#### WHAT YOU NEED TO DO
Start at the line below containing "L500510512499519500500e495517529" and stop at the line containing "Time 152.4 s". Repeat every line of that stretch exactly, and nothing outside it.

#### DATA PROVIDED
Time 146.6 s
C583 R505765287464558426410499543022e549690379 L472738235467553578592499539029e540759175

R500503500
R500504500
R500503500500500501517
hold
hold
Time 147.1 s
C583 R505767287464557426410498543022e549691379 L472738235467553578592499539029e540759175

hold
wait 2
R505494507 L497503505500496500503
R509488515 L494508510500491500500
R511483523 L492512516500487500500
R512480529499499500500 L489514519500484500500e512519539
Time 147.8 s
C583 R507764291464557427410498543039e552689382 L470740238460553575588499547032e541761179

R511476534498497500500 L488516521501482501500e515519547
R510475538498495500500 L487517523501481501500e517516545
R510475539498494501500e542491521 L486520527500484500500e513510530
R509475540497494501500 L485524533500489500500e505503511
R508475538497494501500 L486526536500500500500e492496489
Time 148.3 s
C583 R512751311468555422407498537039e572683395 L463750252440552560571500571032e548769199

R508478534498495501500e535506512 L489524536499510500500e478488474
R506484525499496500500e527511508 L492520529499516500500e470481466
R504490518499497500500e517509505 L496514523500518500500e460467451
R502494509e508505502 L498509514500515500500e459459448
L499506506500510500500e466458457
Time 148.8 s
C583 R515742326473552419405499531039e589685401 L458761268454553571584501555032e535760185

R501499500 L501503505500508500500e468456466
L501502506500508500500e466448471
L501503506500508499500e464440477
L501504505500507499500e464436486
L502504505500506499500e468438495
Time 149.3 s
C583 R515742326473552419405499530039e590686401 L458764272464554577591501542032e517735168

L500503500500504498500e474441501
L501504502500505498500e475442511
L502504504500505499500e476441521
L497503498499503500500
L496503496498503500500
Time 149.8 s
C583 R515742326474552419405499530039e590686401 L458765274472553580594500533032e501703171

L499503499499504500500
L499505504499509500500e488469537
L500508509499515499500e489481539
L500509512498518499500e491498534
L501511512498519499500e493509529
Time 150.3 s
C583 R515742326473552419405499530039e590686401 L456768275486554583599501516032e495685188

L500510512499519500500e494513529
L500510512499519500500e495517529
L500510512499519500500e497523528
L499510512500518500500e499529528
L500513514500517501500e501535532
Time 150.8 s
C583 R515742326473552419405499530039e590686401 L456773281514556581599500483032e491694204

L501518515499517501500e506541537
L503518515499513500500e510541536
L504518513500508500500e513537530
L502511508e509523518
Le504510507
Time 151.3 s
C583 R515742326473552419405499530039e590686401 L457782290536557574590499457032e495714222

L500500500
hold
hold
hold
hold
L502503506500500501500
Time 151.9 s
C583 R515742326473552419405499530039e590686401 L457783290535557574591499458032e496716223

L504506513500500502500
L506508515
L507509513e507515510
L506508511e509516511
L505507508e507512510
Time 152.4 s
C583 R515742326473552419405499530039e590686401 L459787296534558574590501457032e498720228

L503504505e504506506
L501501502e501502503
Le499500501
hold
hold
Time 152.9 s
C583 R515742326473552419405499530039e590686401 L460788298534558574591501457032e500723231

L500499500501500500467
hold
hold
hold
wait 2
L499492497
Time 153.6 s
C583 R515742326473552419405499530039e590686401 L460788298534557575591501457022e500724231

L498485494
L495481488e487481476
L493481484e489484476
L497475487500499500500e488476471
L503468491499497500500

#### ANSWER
L500510512499519500500e495517529
L500510512499519500500e497523528
L499510512500518500500e499529528
L500513514500517501500e501535532
Time 150.8 s
C583 R515742326473552419405499530039e590686401 L456773281514556581599500483032e491694204

L501518515499517501500e506541537
L503518515499513500500e510541536
L504518513500508500500e513537530
L502511508e509523518
Le504510507
Time 151.3 s
C583 R515742326473552419405499530039e590686401 L457782290536557574590499457032e495714222

L500500500
hold
hold
hold
hold
L502503506500500501500
Time 151.9 s
C583 R515742326473552419405499530039e590686401 L457783290535557574591499458032e496716223

L504506513500500502500
L506508515
L507509513e507515510
L506508511e509516511
L505507508e507512510
Time 152.4 s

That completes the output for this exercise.